— О себе я не забочусь; свет велик. Без вас я не останусь с цыганами. Но позвольте спросить: что сделаете вы с Флитой? Останется ли она с этим народом, которому не принадлежит, или вы возьмете ее с собой?

Мельхиор, немного подумав, спросил:

— Отчего так интересует вас солдатская дочь?

— Предполагая даже, что она и солдатская дочь, Мельхиор, я к ней так привязан, что мне жалко было бы видеть ее здесь с цыганами; но я уверен, что вы говорите неправду об ее происхождении, потому что она рассказывала мне много подробностей из ее детства, которые доказывают, что она не низкого происхождения.

— Я не ожидал, что у нее такая память, — ответил Мельхиор, стиснув зубы. — Но отчего она ни мне, ни Натте никогда ничего не говорила?

— Это так же понятно, как и то, что она украдена, и, я думаю, ей незачем здесь оставаться.

— Конечно, незачем.

— Итак, когда вы отправитесь, то не будете иметь влияния на ваш табор, а следовательно, нет никакой причины оставаться ей здесь.
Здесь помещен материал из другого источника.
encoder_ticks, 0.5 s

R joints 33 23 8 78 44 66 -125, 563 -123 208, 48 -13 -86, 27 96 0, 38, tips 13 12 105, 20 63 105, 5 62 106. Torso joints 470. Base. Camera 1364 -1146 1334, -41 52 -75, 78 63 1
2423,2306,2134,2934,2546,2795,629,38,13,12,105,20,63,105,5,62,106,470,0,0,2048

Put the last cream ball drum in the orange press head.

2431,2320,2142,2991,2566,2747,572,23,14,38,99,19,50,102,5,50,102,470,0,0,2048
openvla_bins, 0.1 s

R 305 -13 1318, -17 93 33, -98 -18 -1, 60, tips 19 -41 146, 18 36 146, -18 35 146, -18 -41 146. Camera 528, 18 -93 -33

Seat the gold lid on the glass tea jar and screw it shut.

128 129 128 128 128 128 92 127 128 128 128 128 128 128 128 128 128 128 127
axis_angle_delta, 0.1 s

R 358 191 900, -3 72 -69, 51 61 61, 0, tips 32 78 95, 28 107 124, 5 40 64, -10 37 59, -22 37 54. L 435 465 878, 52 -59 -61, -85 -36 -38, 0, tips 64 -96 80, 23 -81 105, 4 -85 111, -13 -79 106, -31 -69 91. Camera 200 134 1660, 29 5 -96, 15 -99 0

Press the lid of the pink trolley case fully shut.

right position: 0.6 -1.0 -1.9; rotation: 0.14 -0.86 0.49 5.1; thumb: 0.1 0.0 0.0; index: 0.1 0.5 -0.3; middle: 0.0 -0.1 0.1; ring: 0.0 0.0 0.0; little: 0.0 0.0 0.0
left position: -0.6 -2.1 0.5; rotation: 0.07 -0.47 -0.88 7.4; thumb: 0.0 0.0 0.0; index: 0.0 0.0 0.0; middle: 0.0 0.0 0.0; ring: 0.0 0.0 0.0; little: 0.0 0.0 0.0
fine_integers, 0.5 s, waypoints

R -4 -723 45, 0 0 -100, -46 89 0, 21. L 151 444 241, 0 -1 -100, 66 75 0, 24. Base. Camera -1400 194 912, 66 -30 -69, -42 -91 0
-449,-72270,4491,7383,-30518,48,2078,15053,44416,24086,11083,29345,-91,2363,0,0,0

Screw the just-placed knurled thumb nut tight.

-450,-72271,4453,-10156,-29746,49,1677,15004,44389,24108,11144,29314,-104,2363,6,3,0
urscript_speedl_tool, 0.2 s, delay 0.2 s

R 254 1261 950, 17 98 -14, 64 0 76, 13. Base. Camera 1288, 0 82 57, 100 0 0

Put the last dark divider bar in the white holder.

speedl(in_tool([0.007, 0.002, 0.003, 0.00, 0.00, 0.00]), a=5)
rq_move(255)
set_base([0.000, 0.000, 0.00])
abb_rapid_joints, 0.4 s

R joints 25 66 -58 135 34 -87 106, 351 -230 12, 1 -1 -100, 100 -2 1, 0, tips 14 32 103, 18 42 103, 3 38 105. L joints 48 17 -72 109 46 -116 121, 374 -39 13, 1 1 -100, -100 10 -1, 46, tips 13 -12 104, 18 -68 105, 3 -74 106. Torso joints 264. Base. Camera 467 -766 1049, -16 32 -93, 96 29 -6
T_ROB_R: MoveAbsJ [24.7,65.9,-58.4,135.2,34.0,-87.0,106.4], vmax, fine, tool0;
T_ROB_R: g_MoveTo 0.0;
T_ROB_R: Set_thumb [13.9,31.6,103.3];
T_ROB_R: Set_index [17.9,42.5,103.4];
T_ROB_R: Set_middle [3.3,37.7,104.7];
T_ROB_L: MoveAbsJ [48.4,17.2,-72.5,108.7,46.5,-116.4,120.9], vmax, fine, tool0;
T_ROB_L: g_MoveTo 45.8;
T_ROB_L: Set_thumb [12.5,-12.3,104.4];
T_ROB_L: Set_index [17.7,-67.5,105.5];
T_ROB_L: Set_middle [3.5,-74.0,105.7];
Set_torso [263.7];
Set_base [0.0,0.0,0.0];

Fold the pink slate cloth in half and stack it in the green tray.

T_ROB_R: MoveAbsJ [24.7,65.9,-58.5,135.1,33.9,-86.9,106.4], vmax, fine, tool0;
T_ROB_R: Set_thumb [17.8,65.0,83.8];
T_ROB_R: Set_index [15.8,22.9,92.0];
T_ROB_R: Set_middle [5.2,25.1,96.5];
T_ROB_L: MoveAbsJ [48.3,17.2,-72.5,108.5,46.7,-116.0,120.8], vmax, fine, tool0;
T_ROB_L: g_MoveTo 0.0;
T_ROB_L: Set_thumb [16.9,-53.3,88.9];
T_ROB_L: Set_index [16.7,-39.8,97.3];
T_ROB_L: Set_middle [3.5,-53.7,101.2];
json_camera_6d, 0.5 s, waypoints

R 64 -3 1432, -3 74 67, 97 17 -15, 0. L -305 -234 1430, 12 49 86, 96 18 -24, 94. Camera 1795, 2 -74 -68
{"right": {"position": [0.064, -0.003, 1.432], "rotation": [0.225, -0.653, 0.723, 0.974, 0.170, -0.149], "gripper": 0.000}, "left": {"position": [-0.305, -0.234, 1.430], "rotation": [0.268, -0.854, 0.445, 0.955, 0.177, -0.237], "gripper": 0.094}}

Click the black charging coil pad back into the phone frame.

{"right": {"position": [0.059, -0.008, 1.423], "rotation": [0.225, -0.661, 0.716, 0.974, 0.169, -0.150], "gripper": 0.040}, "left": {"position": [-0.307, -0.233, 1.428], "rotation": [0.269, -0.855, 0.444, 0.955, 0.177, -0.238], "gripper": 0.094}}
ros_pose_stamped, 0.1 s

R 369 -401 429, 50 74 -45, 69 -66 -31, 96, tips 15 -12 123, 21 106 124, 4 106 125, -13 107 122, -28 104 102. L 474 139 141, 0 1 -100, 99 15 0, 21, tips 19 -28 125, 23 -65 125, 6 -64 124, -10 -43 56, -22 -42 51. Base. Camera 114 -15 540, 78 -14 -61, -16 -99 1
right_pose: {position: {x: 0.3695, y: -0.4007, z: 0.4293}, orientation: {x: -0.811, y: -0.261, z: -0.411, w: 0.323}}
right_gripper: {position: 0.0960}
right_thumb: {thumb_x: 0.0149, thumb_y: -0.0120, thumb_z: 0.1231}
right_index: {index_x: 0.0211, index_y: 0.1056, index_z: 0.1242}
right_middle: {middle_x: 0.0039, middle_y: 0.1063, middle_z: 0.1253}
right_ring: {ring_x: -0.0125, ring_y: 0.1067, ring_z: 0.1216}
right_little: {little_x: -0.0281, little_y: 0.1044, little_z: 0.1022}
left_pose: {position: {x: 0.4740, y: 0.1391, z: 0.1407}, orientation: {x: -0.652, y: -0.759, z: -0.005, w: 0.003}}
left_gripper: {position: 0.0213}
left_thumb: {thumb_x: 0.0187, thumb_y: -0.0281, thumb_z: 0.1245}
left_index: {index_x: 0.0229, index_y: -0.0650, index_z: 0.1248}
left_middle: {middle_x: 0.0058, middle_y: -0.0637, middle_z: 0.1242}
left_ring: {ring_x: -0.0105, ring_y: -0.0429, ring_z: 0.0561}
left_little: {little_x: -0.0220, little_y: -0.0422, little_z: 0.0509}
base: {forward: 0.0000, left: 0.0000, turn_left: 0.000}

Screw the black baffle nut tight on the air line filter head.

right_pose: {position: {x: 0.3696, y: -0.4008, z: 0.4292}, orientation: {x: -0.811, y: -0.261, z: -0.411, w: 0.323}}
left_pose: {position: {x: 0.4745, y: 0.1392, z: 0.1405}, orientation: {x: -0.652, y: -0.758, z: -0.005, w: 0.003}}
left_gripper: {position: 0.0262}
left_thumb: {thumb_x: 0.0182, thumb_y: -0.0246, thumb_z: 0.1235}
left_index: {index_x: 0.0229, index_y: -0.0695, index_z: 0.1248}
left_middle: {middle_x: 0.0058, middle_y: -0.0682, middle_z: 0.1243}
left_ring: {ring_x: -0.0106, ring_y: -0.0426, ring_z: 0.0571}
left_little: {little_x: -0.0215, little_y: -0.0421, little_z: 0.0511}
Предоставьте лучше ее воле избрать себе дорогу, и если она согласится следовать за мною, то ничто не остановит меня исполнить ее желание. Этим поступком, мне кажется, я и вам не сделаю ничего неприятного.

— Почем вы знаете? Да притом, что заставляет вас вмешиваться в судьбу ребенка, совершенно вам чужого?

— Па это я отвечу вам вашим же вопросом: что заставляет вас принимать такое участие в солдатском ребенке?

Мельхиор смешался.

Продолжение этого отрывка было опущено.